EX-5.1 2 d764337dex51.htm EX-5.1 EX-5.1

Exhibit 5.1

GRAUBARD MILLER

THE CHRYSLER BUILDING

405 LEXINGTON AVENUE

NEW YORK, NEW YORK 10174

July 25, 2019

Pivotal Acquisition Corp.

c/o Graubard Miller

405 Lexington Avenue

New York, New York 10174

Dear Sirs:

Reference is made to the Registration Statement on Form S-4 (“Registration Statement”) filed by Pivotal Acquisition Corp. (“Company”), a Delaware corporation, under the Securities Act of 1933, as amended (“Act”), covering an aggregate of 37,000,000 shares of common stock, par value $.0001 per share (“Common Stock”), to be issued by the Company to the holders of common stock of LD Topco, Inc. (“LD Topco”), a Delaware corporation, in connection with the business combination described in the Registration Statement, including upon achievement of certain earnout conditions.

We have examined such documents and considered such legal matters as we have deemed necessary and relevant as the basis for the opinion set forth below. With respect to such examination, we have assumed the genuineness of all signatures, the authenticity of all documents submitted to us as originals, the conformity to original documents of all documents submitted to us as reproduced or certified copies, and the authenticity of the originals of those latter documents. As to questions of fact material to this opinion, we have, to the extent deemed appropriate, relied upon certain representations of certain officers and employees of the Company.

In connection with the opinion expressed below, we have assumed that, at and prior to the time of the issuance and delivery of any securities by the Company pursuant to the Registration Statement, (i) the Registration Statement has been declared effective and no stop order suspending the effectiveness of the Registration Statement has been issued and no proceedings with respect thereto have been commenced or threatened, (ii) all relevant corporate actions heretofore taken by the Company remain in full force and effect, (iii) the business combination described in the Registration Statement has been approved, and (iv) there has not occurred any change in law materially adversely affecting the power of the Company to issue and deliver the securities or the validity of such securities.

Based upon the foregoing, we are of the opinion that the Common Stock to be issued to the holders of common stock of LD Topco in connection with the business combination, when issued in accordance with and in the manner described in the Registration Statement and the Agreement and Plan of Reorganization governing the transactions contemplated thereby, will be duly authorized, validly issued, fully paid and non assessable.

We are opining solely on all applicable statutory provisions of Delaware corporate law, including the rules and regulations underlying those provisions, all applicable provisions of the Delaware Constitution and all applicable judicial and regulatory determinations.

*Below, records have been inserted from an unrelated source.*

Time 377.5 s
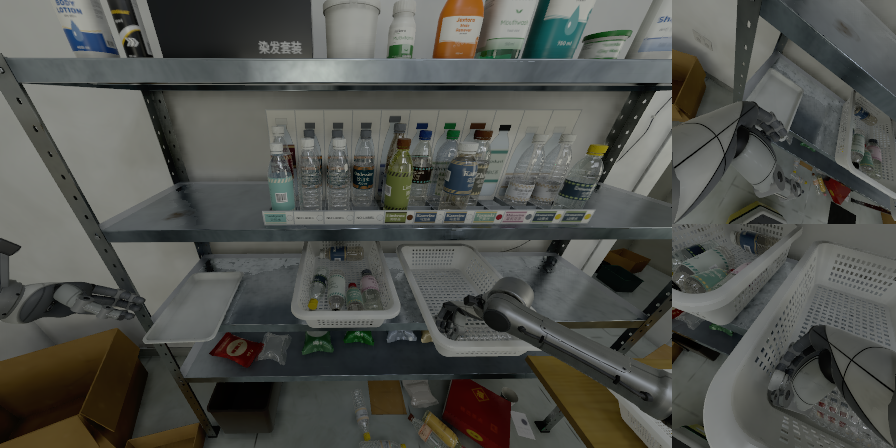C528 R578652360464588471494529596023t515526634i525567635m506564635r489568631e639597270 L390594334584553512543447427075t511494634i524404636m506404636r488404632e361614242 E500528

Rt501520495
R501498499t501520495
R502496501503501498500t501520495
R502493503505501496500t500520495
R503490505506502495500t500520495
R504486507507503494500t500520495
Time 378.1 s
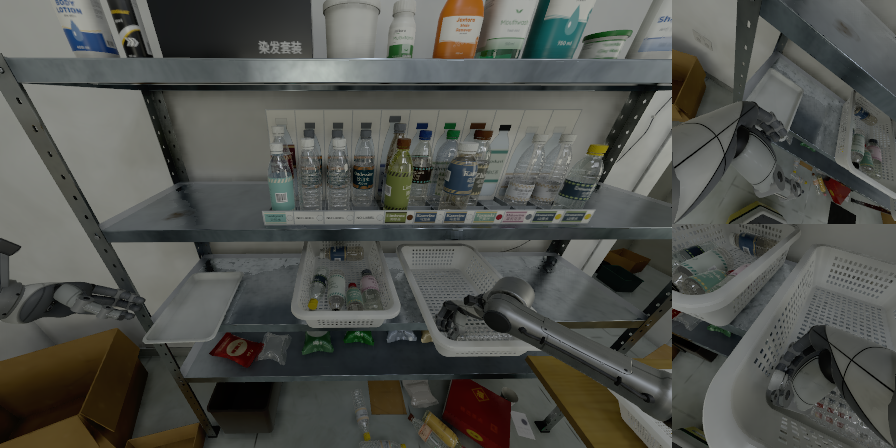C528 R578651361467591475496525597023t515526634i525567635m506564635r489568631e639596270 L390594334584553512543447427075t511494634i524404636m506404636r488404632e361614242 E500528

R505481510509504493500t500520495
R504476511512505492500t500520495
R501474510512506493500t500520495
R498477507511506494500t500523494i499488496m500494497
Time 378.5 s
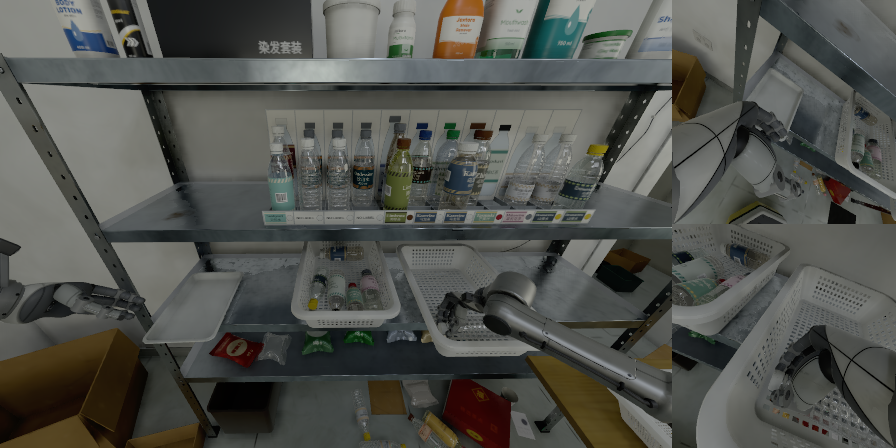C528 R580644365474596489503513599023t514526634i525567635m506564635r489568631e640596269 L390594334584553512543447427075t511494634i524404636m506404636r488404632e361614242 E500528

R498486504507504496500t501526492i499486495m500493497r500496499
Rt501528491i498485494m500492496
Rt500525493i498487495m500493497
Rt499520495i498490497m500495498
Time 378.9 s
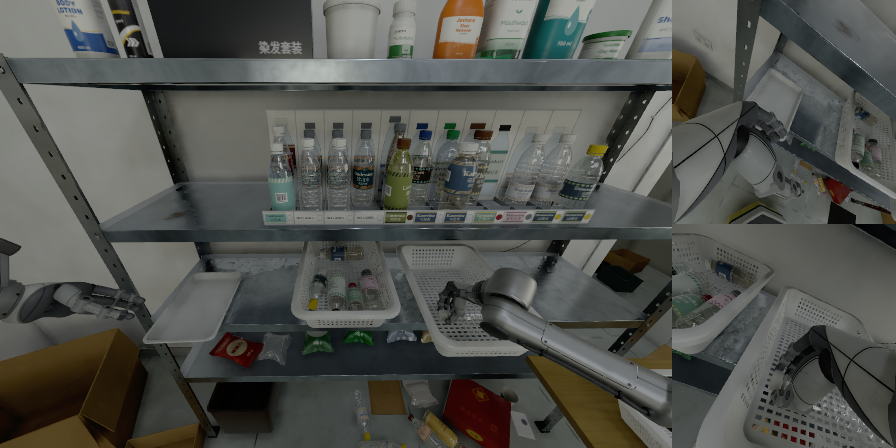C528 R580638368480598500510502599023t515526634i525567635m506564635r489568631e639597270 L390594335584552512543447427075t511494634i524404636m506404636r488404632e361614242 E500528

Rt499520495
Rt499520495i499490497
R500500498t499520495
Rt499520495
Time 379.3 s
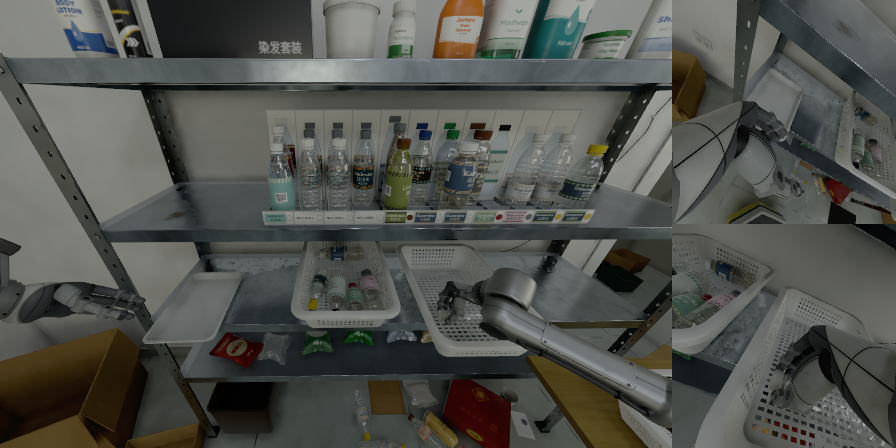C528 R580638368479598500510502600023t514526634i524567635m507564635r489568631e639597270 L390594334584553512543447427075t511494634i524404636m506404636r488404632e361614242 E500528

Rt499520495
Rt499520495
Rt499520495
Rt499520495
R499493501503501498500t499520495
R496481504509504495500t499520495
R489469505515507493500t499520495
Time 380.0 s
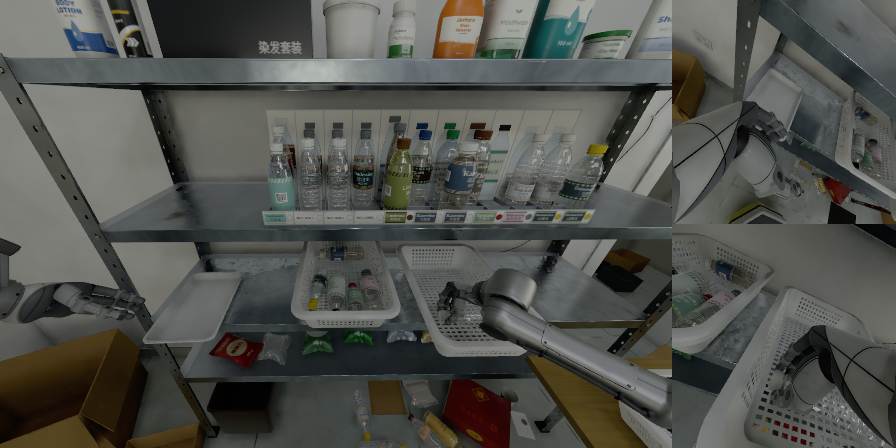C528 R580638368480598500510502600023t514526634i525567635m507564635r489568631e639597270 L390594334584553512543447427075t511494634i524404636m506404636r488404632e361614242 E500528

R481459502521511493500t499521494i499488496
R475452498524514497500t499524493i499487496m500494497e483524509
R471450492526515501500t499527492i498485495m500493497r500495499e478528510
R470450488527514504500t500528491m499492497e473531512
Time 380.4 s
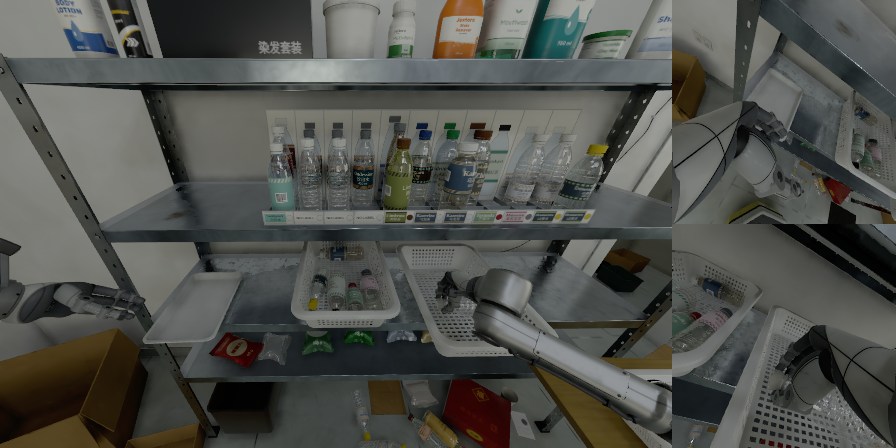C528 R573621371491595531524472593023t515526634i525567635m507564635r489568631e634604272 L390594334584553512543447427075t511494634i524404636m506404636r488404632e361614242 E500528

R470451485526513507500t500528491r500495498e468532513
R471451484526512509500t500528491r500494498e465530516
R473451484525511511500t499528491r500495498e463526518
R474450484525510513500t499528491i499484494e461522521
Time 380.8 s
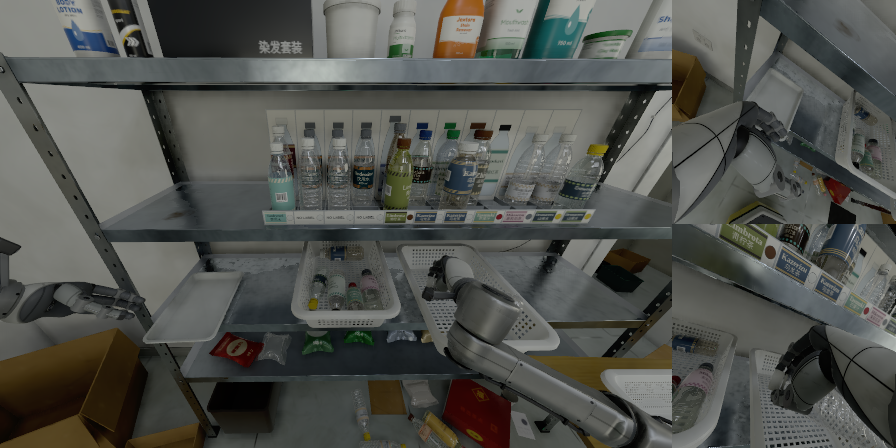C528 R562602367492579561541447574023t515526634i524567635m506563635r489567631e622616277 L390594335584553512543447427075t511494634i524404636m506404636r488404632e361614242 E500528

We hereby consent to the use of this opinion as an exhibit to the Registration Statement, to the use of our name as your counsel and to all references made to us in the Registration Statement and in the Prospectus forming a part thereof. In giving this consent, we do not hereby admit that we are in the category of persons whose consent is required under Section 7 of the Act, or the rules and regulations promulgated thereunder.